Sunpower's Dynamic Conversion to Flight with the Advanced Stirling Convertor (ASC-F)

Sunpower is a Free-piston Stirling engine (FPE) company in Athens, OH with nearly 40 years of experience in FPSE research, development, and prototyping. Since 2003, Sunpower has been developing the Advanced Stirling Convertor (ASC) under technology development contracts with NASA Glenn Research Center (GRC) and a flight contract through Lockheed Martin Space Systems (LMSSC). ASC convertors will be integrated by LMSSC into the Advanced Stirling Radioisotope Generator (ASRG) for delivery to DOE and NASA as a Radioisotope Power Source (RPS) for potential selection for a Discovery 12 mission.
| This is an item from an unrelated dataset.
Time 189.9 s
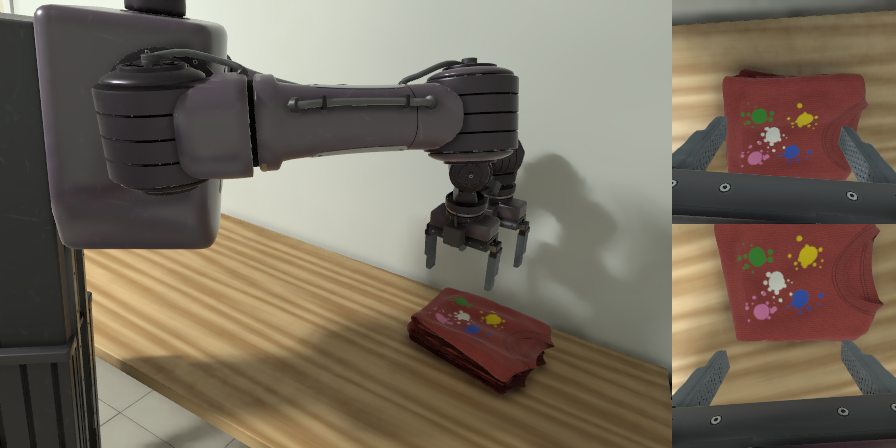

With the support of GRC, LMSSC, and the Department of Energy (DOE), Sunpower has transformed from a pure research and development company to a qualified space flight hardware provider to LMSSC. The ASC has been the vehicle for this transformation through several builds that progressed from a technology demonstration (FTB convertors), to engineering units which began to implement generator interfaces (ASC-E convertors), to engineering units to demonstrate repeatability/manufacturability, flight-like processing and quality system implementation (ASC-E2 convertors), to the concurrent builds of the flight-like (ASCE3) and flight (ASC-F) convertors. To succeed in this transformation, Sunpower changed its corporate culture and strategy. Sunpower established a quality assurance department and implemented a quality assurance program that has successfully been audited by Lockheed Martin, NASA, and DOE personnel. Sunpower has significantly increased and enhanced its facilities, production capabilities, and design practices to meet flight requirements and standards. This paper provides a historical account of the transformation at Sunpower and discusses the significant changes at Sunpower in quality assurance, facilities, capabilities, and engineering practices and the role played by team members in facilitating those changes. Additionally, this paper will present a current status of the ASC-F project which will supply a total of eight convertors to the ASRG program. The ASRG is currently under consideration for two potential Discovery 12 missions to become the first dynamic flight Radioisotope Power Source.